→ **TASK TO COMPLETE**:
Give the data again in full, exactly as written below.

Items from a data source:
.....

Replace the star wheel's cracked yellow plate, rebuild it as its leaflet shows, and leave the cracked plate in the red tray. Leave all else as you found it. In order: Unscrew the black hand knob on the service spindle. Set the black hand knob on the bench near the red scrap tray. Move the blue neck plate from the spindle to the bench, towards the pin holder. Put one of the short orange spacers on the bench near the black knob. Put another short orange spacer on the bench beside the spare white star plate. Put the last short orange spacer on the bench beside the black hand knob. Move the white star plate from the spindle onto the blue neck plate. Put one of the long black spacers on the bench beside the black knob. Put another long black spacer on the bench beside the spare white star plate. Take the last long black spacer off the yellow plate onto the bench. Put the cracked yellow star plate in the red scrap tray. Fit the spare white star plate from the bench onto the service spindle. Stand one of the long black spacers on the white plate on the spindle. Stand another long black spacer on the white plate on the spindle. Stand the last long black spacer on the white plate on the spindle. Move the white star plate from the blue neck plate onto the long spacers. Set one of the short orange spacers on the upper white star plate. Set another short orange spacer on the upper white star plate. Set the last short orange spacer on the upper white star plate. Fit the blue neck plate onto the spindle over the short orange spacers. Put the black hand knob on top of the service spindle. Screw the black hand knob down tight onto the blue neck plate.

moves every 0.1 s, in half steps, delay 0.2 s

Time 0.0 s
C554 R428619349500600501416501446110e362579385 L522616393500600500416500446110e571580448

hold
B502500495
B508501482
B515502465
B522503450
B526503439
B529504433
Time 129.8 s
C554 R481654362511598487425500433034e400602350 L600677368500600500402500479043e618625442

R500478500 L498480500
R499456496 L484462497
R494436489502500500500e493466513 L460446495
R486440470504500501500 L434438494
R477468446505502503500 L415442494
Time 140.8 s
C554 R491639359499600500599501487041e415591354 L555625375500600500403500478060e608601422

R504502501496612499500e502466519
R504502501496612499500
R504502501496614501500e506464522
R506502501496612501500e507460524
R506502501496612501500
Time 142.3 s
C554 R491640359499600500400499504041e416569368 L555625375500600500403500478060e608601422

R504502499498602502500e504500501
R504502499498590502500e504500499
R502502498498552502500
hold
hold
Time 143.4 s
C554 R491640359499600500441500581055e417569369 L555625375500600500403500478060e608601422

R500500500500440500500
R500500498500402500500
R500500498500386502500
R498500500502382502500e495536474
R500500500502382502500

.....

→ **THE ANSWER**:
Replace the star wheel's cracked yellow plate, rebuild it as its leaflet shows, and leave the cracked plate in the red tray. Leave all else as you found it. In order: Unscrew the black hand knob on the service spindle. Set the black hand knob on the bench near the red scrap tray. Move the blue neck plate from the spindle to the bench, towards the pin holder. Put one of the short orange spacers on the bench near the black knob. Put another short orange spacer on the bench beside the spare white star plate. Put the last short orange spacer on the bench beside the black hand knob. Move the white star plate from the spindle onto the blue neck plate. Put one of the long black spacers on the bench beside the black knob. Put another long black spacer on the bench beside the spare white star plate. Take the last long black spacer off the yellow plate onto the bench. Put the cracked yellow star plate in the red scrap tray. Fit the spare white star plate from the bench onto the service spindle. Stand one of the long black spacers on the white plate on the spindle. Stand another long black spacer on the white plate on the spindle. Stand the last long black spacer on the white plate on the spindle. Move the white star plate from the blue neck plate onto the long spacers. Set one of the short orange spacers on the upper white star plate. Set another short orange spacer on the upper white star plate. Set the last short orange spacer on the upper white star plate. Fit the blue neck plate onto the spindle over the short orange spacers. Put the black hand knob on top of the service spindle. Screw the black hand knob down tight onto the blue neck plate.

moves every 0.1 s, in half steps, delay 0.2 s

Time 0.0 s
C554 R428619349500600501416501446110e362579385 L522616393500600500416500446110e571580448

hold
B502500495
B508501482
B515502465
B522503450
B526503439
B529504433
Time 129.8 s
C554 R481654362511598487425500433034e400602350 L600677368500600500402500479043e618625442

R500478500 L498480500
R499456496 L484462497
R494436489502500500500e493466513 L460446495
R486440470504500501500 L434438494
R477468446505502503500 L415442494
Time 140.8 s
C554 R491639359499600500599501487041e415591354 L555625375500600500403500478060e608601422

R504502501496612499500e502466519
R504502501496612499500
R504502501496614501500e506464522
R506502501496612501500e507460524
R506502501496612501500
Time 142.3 s
C554 R491640359499600500400499504041e416569368 L555625375500600500403500478060e608601422

R504502499498602502500e504500501
R504502499498590502500e504500499
R502502498498552502500
hold
hold
Time 143.4 s
C554 R491640359499600500441500581055e417569369 L555625375500600500403500478060e608601422

R500500500500440500500
R500500498500402500500
R500500498500386502500
R498500500502382502500e495536474
R500500500502382502500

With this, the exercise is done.